輸出規制で「日韓経済全面戦争」に突入するか

半導体から電気自動車まで代替品確保の動き

前出のキム・ヨンソクセンター長は「これら4品目の場合、サムスン電子、SKハイニックス、LGディスプレー、サムスンディスプレーが主な輸入先だ。半導体需給の不安定さで価格が上昇するなど、同様の被害を受けるアメリカ企業とともに対策を打つべきだ」と言う。

韓国のシンクタンク・現代経済研究院によれば、このほかにも日本からの輸入依存度が90%を超える品目は48品目あるという。これらの品目は韓国が将来の成長産業として育成に注力している電気自動車分野と関わりが強く、日本の輸出規制の次なるターゲットになるとの見方も多い。

例えば、電気自動車向けバッテリーなどを生産するLG化学やSKイノベーション、サムスンSDIなどは対応策に苦心している。LG化学のシン・ハクチョル副会長は「日本の輸出規制品目が拡大されるものと仮定し、シナリオを練り直している」と明らかにした。

輸出規制の影響は中小企業のほうが大きい

日本の輸出規制では、主に半導体や自動車など大企業がリードする業種に関心が集まっているが、実際に影響が大きいのは中小企業が担う事業分野だ。とくに各種工作機械や数値制御盤の場合、日本製品の代替品があっても高価格であったり、その運用ノウハウがないことが多く、代替するのが難しいとされている。

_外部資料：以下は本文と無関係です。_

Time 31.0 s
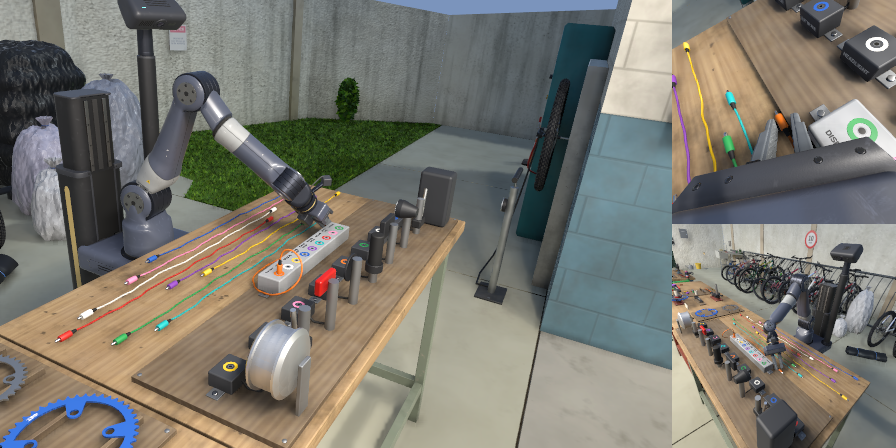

最近、人件費の上昇などで自動化比率を高めている製造業の場合、打撃はなおさら大きい。自動化率の主力となるロボットは、日本の川崎重工業のシェアが高い。工作機械のソフトウェアもまた、日本のファナックが市場を掌握している。ロボットや工作機械のソフトウェアは、日本製品の価格競争力と品質が優れており、ほかの製品で代替することは簡単ではなさそうだ。

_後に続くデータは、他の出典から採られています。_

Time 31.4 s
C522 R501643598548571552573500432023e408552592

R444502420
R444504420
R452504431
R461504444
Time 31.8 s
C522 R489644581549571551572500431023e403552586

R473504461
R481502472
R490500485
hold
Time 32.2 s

「日本産の工作機械や小型ロボットのほうが韓国でのメンテナンスも簡単で、価格も安い。代替品に替えることは難しい」と関係者は打ち明ける。韓国・檀国大学機械工学科のチ・ソンチョル教授は「コンピュータ数値制御(CNC)工作機械の大部分は日本製品。日本が輸出を制限すれば、機械産業全体が悪影響を受ける可能性が高い。日本製品に慣れた現場の技術者が多い。価格面でも代替は難しい」と説明する。